UNITED STATES
SECURITIES AND EXCHANGE COMMISSION

 

Washington, D.C. 20549

 

FORM 8-K
Current Report

 

Pursuant to Section 13 or 15(d) of the Securities Exchange Act of 1934

 

Date of Report (date of earliest event reported): April 28, 2017

 

LION BIOTECHNOLOGIES, INC.
(Exact Name of Registrant as Specified in Charter)

 

Nevada
(State of Incorporation)
 
001-36860   75-3254381
Commission File Number   (I.R.S. Employer Identification No.)
     
999 Skyway Road, Suite 150    
San Carlos, California   94070
(Address of Principal Executive Offices)   (Zip Code)
     
(650) 260-7120
(Registrant’s Telephone Number, Including Area Code)
 

Check the appropriate box below if the Form 8-K filing is intended to simultaneously satisfy the filing obligation of the registrant under any of the following provisions:

 

¨ Written communications pursuant to Rule 425 under the Securities Act (17 CFR 230.425).

 

¨ Soliciting material pursuant to Rule 14a-12 under the Exchange Act (17 CFR 240.14a-12).

 

¨ Pre-commencement communications pursuant to Rule 14d-2(b) under the Exchange Act (17 CFR 240.14d-2(b)).

 

¨ Pre-commencement communications pursuant to Rule 13e-4(c) under the Exchange Act (17 CFR 240.13e-4(c)).

 

Indicate by check mark whether the registrant is an emerging growth company as defined in as defined in Rule 405 of the Securities Act of 1933 (§230.405 of this chapter) or Rule 12b-2 of the Securities Exchange Act of 1934 (§240.12b-2 of this chapter).

Emerging growth company ¨

 

If an emerging growth company, indicate by check mark if the registrant has elected not to use the extended transition period for complying with any new or revised financial accounting standards provided pursuant to Section 13(a) of the Exchange Act. ¨

 

 

 

 

Item 1.01. Entry into a Material Definitive Agreement.

 

On April 28, 2017, Lion Biotechnologies, Inc. (the “Company”) entered into a sublease agreement (the “Sublease”) with Teradata US, Inc., which remains subject to the consent of the landlord, pursuant to which the Company agreed to sublease certain office space located adjacent to the Company's headquarters in San Carlos, California.  The Sublease provides for additional space needed to accommodate the recent growth of the Company.  The space consists of approximately 11,449 rentable square feet in the building located at 999 Skyway Landing Road, San Carlos, California 94070.  This additional subleased space will be used by the Company for administrative and other corporate purposes.

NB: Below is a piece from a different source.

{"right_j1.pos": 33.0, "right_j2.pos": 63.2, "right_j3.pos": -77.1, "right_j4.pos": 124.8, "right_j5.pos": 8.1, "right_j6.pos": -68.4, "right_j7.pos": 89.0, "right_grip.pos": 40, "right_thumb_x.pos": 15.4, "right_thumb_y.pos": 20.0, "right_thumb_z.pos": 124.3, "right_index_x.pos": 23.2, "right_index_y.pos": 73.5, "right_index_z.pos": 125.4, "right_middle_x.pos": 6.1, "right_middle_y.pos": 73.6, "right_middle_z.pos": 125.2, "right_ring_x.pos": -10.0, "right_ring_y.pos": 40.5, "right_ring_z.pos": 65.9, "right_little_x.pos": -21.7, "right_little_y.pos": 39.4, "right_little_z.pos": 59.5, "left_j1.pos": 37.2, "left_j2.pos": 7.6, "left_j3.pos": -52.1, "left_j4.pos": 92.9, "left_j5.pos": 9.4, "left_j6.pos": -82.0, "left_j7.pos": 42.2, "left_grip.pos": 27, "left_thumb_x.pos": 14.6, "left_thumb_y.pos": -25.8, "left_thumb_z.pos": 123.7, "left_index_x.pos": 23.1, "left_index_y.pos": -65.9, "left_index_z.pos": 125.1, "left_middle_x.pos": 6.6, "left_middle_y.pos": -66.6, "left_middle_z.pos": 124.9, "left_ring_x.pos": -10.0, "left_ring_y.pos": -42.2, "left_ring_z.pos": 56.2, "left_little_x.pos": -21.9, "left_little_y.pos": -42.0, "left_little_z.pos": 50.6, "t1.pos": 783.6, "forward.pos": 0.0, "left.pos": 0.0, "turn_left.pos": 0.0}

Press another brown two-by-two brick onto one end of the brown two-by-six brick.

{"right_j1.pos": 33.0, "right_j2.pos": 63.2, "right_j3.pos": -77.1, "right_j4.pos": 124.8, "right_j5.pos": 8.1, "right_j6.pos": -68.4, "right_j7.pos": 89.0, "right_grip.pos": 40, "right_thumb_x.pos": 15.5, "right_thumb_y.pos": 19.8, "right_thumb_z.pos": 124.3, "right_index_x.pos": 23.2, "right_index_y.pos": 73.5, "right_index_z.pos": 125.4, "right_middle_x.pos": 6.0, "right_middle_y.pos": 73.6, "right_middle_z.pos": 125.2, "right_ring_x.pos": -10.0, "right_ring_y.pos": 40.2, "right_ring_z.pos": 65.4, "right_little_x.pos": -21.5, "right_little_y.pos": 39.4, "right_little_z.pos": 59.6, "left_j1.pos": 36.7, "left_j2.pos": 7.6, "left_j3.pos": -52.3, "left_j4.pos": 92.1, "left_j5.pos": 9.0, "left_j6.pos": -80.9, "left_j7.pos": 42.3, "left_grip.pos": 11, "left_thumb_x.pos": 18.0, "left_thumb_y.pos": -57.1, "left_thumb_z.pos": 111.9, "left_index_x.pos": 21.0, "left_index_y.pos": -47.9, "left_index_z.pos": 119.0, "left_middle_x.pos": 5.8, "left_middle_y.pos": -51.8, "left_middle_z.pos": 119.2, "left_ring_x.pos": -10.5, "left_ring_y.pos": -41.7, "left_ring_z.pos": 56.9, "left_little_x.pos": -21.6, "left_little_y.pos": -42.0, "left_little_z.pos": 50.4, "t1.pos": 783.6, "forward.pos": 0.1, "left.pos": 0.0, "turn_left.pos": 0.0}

The term of the Sublease will commence ten days after the landlord consents in writing to the Sublease, and will expire on October 31, 2018.

 

The preceding summary does not purport to be complete and is qualified in its entirety by reference to the Sublease, which is filed as Exhibit 10.1, and which is incorporated herein by reference.

 

Item 2.02. Results of Operations and Financial Condition.

 

On May 1, 2017, the Company issued a press release announcing its financial results for the first quarter ended March 31, 2017 and an update on recent developments. A copy of that press release is furnished as Exhibit 99.1 and is incorporated by reference herein.

 

The information furnished under this Item 2.02, including the accompanying Exhibit 99.1, shall not be deemed to be “filed” for the purposes of Section 18 of the Securities Exchange Act of 1934 (the “Exchange Act”), or otherwise subject to the liability of such section, nor shall such information be deemed to be incorporated by reference in any subsequent filing by the Company under the Securities Act of 1933 or the Exchange Act, regardless of the general incorporation language of such filing, except as specifically stated in such filing.

 

Item 9.01 Financial Statements and Exhibits

 

(d) Exhibits.

 

Exhibit No.   Description
10.1   Sublease Agreement, entered into as of April 28, 2017, between Lion Biotechnologies, Inc. and Teradata US, Inc.
99.1   Press Release of Lion Biotechnologies, Inc., dated May 1, 2017.

  

1

 

 

SIGNATURES

 

Pursuant to the requirements of the Securities Exchange Act of 1934, the Registrant has duly caused this Report to be signed on its behalf by the undersigned hereunto duly authorized.

 

Date: May 1, 2017 LION BIOTECHNOLOGIES, INC.